To prove:
[tex]$\frac{1}{1-\cos x}-\frac{\cos x}{1+\cos x}=2 \cot ^{2} x+1[/tex]
Solution:
[tex]$LHS = \frac{1}{1-\cos x}-\frac{\cos x}{1+\cos x}[/tex]
Multiply first term by [tex]\frac{1+cos x}{1+cos x}[/tex] and second term by [tex]\frac{1-cos x}{1-cos x}[/tex].
[tex]$= \frac{1(1+\cos x)}{(1-\cos x)(1+\cos x)}-\frac{\cos x(1-\cos x)}{(1+\cos x)(1-\cos x)}[/tex]
Using the identity: [tex](a-b)(a+b)=(a^2-b^2)[/tex]
[tex]$= \frac{1+\cos x}{(1^2-\cos^2 x)}-\frac{\cos x-\cos^2 x}{(1^2-\cos^2 x)}[/tex]
Denominators are same, you can subtract the fractions.
[tex]$= \frac{1+\cos x-\cos x+\cos^2 x}{(1^2-\cos^2 x)}[/tex]
Using the identity: [tex]1-\cos ^{2}(x)=\sin ^{2}(x)[/tex]

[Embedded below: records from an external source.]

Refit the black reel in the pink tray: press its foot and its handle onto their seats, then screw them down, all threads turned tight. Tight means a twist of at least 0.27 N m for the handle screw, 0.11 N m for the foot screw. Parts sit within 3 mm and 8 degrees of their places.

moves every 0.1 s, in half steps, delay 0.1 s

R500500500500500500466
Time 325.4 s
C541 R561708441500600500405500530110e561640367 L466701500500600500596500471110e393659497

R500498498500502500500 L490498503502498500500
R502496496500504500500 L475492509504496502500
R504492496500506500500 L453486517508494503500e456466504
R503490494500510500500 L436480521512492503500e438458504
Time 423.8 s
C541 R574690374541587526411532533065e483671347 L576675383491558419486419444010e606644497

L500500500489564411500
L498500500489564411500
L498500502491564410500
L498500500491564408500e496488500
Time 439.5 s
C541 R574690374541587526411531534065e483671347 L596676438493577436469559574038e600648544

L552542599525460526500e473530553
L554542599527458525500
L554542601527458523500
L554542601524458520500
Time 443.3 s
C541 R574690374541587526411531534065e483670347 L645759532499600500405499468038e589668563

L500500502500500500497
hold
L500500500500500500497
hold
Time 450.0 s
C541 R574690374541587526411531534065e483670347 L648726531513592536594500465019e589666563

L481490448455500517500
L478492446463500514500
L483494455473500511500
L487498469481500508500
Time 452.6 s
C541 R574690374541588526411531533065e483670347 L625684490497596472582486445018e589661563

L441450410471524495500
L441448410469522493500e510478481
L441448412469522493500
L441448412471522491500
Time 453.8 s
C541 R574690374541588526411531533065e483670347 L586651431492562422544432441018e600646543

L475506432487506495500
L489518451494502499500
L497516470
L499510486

[tex]$= \frac{1+\cos^2 x}{\sin^2x}[/tex]
Using the identity: [tex]1=\cos ^{2}(x)+\sin ^{2}(x)[/tex]
[tex]$=\frac{\cos ^{2}x+\cos ^{2}x+\sin ^{2}x}{\sin ^{2}x}[/tex]
[tex]$=\frac{\sin ^{2}x+2 \cos ^{2}x}{\sin ^{2}x}[/tex] ------------ (1)
[tex]RHS=2 \cot ^{2} x+1[/tex]
Using the identity: [tex]\cot (x)=\frac{\cos (x)}{\sin (x)}[/tex]
[tex]$=1+2\left(\frac{\cos x}{\sin x}\right)^{2}[/tex]
[tex]$=1+2\frac{\cos^{2} x}{\sin^{2} x}[/tex]
[tex]$=\frac{\sin^2 x + 2\cos^{2} x}{\sin^2 x}[/tex] ------------ (2)
Equation (1) = Equation (2)
LHS = RHS
[tex]$\frac{1}{1-\cos x}-\frac{\cos x}{1+\cos x}=2 \cot ^{2} x+1[/tex]
Hence proved.